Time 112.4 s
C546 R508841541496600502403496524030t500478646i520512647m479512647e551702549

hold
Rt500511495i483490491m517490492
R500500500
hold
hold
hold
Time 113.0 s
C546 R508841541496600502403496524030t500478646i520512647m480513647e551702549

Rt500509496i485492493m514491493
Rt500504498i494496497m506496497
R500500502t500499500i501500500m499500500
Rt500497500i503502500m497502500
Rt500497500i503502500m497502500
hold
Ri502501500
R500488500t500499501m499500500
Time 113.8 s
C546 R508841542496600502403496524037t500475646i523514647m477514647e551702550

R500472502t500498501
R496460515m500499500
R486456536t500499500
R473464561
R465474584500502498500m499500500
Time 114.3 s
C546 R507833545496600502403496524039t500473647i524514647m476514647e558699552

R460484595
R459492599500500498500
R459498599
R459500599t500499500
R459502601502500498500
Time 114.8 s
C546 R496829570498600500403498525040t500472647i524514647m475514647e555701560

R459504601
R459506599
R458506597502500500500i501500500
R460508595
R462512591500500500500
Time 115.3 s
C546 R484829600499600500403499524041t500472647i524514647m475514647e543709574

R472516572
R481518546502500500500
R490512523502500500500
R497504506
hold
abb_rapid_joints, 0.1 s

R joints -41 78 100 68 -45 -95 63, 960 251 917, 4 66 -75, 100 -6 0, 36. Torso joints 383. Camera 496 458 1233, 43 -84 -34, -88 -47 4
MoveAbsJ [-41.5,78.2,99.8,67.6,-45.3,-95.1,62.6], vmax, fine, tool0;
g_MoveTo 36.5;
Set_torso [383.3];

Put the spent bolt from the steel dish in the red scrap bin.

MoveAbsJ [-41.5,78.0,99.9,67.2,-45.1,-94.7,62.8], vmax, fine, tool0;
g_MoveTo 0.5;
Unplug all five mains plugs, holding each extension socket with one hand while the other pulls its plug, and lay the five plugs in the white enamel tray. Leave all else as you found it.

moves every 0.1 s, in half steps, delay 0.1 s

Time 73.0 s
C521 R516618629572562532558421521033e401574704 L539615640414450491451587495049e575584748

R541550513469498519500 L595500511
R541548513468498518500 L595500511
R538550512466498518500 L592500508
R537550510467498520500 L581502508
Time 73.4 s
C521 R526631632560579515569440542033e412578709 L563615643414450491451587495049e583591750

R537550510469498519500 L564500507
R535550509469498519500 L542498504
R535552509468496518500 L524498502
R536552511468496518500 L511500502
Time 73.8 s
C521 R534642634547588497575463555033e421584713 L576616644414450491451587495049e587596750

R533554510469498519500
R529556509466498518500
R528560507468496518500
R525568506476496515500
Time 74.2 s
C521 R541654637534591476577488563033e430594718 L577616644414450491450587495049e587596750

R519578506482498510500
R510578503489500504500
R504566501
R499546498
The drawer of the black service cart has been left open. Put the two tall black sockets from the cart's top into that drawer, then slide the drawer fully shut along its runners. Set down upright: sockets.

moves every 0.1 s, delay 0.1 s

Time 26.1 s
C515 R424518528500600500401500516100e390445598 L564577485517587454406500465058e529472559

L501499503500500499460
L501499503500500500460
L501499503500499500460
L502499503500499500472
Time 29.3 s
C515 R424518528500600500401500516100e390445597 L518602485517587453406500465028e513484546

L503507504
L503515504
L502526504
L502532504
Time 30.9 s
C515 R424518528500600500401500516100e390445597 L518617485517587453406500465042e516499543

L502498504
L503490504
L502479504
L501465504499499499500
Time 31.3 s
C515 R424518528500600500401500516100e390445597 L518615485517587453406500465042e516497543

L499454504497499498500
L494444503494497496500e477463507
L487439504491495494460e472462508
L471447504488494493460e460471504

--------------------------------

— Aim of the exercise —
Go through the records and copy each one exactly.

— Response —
Time 112.4 s
C546 R508841541496600502403496524030t500478646i520512647m479512647e551702549

hold
Rt500511495i483490491m517490492
R500500500
hold
hold
hold
Time 113.0 s
C546 R508841541496600502403496524030t500478646i520512647m480513647e551702549

Rt500509496i485492493m514491493
Rt500504498i494496497m506496497
R500500502t500499500i501500500m499500500
Rt500497500i503502500m497502500
Rt500497500i503502500m497502500
hold
Ri502501500
R500488500t500499501m499500500
Time 113.8 s
C546 R508841542496600502403496524037t500475646i523514647m477514647e551702550

R500472502t500498501
R496460515m500499500
R486456536t500499500
R473464561
R465474584500502498500m499500500
Time 114.3 s
C546 R507833545496600502403496524039t500473647i524514647m476514647e558699552

R460484595
R459492599500500498500
R459498599
R459500599t500499500
R459502601502500498500
Time 114.8 s
C546 R496829570498600500403498525040t500472647i524514647m475514647e555701560

R459504601
R459506599
R458506597502500500500i501500500
R460508595
R462512591500500500500
Time 115.3 s
C546 R484829600499600500403499524041t500472647i524514647m475514647e543709574

R472516572
R481518546502500500500
R490512523502500500500
R497504506
hold
abb_rapid_joints, 0.1 s

R joints -41 78 100 68 -45 -95 63, 960 251 917, 4 66 -75, 100 -6 0, 36. Torso joints 383. Camera 496 458 1233, 43 -84 -34, -88 -47 4
MoveAbsJ [-41.5,78.2,99.8,67.6,-45.3,-95.1,62.6], vmax, fine, tool0;
g_MoveTo 36.5;
Set_torso [383.3];

Put the spent bolt from the steel dish in the red scrap bin.

MoveAbsJ [-41.5,78.0,99.9,67.2,-45.1,-94.7,62.8], vmax, fine, tool0;
g_MoveTo 0.5;
Unplug all five mains plugs, holding each extension socket with one hand while the other pulls its plug, and lay the five plugs in the white enamel tray. Leave all else as you found it.

moves every 0.1 s, in half steps, delay 0.1 s

Time 73.0 s
C521 R516618629572562532558421521033e401574704 L539615640414450491451587495049e575584748

R541550513469498519500 L595500511
R541548513468498518500 L595500511
R538550512466498518500 L592500508
R537550510467498520500 L581502508
Time 73.4 s
C521 R526631632560579515569440542033e412578709 L563615643414450491451587495049e583591750

R537550510469498519500 L564500507
R535550509469498519500 L542498504
R535552509468496518500 L524498502
R536552511468496518500 L511500502
Time 73.8 s
C521 R534642634547588497575463555033e421584713 L576616644414450491451587495049e587596750

R533554510469498519500
R529556509466498518500
R528560507468496518500
R525568506476496515500
Time 74.2 s
C521 R541654637534591476577488563033e430594718 L577616644414450491450587495049e587596750

R519578506482498510500
R510578503489500504500
R504566501
R499546498
The drawer of the black service cart has been left open. Put the two tall black sockets from the cart's top into that drawer, then slide the drawer fully shut along its runners. Set down upright: sockets.

moves every 0.1 s, delay 0.1 s

Time 26.1 s
C515 R424518528500600500401500516100e390445598 L564577485517587454406500465058e529472559

L501499503500500499460
L501499503500500500460
L501499503500499500460
L502499503500499500472
Time 29.3 s
C515 R424518528500600500401500516100e390445597 L518602485517587453406500465028e513484546

L503507504
L503515504
L502526504
L502532504
Time 30.9 s
C515 R424518528500600500401500516100e390445597 L518617485517587453406500465042e516499543

L502498504
L503490504
L502479504
L501465504499499499500
Time 31.3 s
C515 R424518528500600500401500516100e390445597 L518615485517587453406500465042e516497543

L499454504497499498500
L494444503494497496500e477463507
L487439504491495494460e472462508
L471447504488494493460e460471504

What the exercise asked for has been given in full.